It seems like an obvious move: train your firm's AI system on SEC filings and then let it perform regulatory tasks. But new research from Patronus AI should give you pause.
When even the most-advanced large language model AI system (GPT-4) was put to the test, it answered only 79% of questions about an SEC document correct. In other words: a C+ grade. As CNBC explains, the large language models tended to either refuse a response, or “hallucinate” an answer with incorrect data points.
"That type of performance rate is just absolutely unacceptable," said Anand Kannappan, Patronus’s co-founder, of the findings. "It has to be much much higher for it to really work in an automated and production-ready way."
The findings cast doubt on both how quickly AI systems can be integrated into firms, and what tasks they’ll perform. Still, it’s not slowing Wall Street down.
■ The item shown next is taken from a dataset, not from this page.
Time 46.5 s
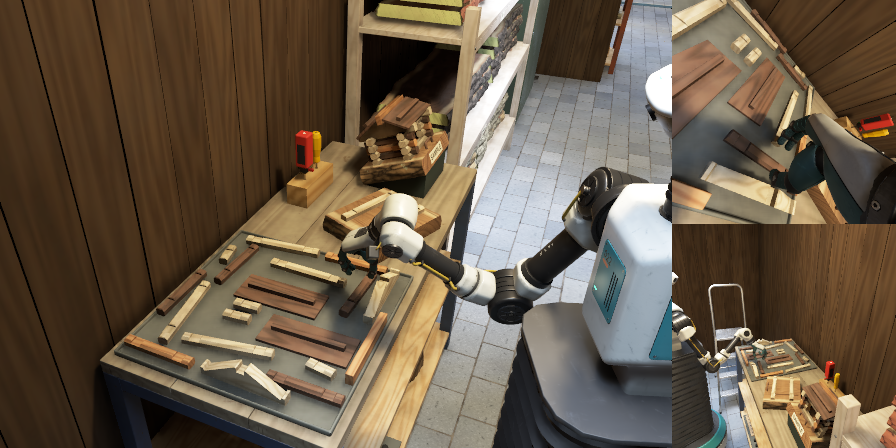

In April, Bloomberg announced it was working on an internal AI system based on Chat GPT. The company says the model (dubbed BloombergGPT) will help “in improving existing financial NLP (natural language processing) tasks, such as sentiment analysis, named entity recognition, news classification, and question answering, among others.” And fellow financial giant JPMorgan is reportedly working on an internal model too, having filed a patent claim for a product called IndexGPT that may be able to provide investment advice.
But doling out financial advice or judging investor sentiment, while morally dubious, is not the same as performing regulatory and compliance tasks.
"There just is no margin for error that's acceptable, because, especially in regulated industries, even if the model gets the answer wrong 1 out of 20 times, that's still not high enough accuracy," Rebecca Qian, Patronus’s co-founder, said. Kannappan added, “models will continue to get better over time. We're very hopeful that in the long term, a lot of this can be automated. But today, you will definitely need to have at least a human in the loop to help support and guide whatever workflow you have."
A Word of Caution
In a July assessment on implementing AI into regulatory tasks, consulting and accounting firm EY cautioned that "as AI tools start to become viable from a cost and value perspective, compliance professionals should perform top-down and bottom-up assessments of their operating model to proactively identify areas for potential enhancement. Designing a future-state compliance framework with key operational objectives — risk outcomes, cost reduction, process improvement — can help govern the implementation journey."
THE VERDICT:
Silicon Valley is no stranger to the hype cycle. We have been here before with cryptocurrencies, self-driving cars, and even online grocers. AI is clearly a revolutionary technology that will profoundly reshape our world, but for now, it still needs some work. Regulatory compliance departments would be wise to begin thinking of how AI can integrate into their workflows and processes, but they should not put the proverbial cart before the horse for risk of creating violation nightmares.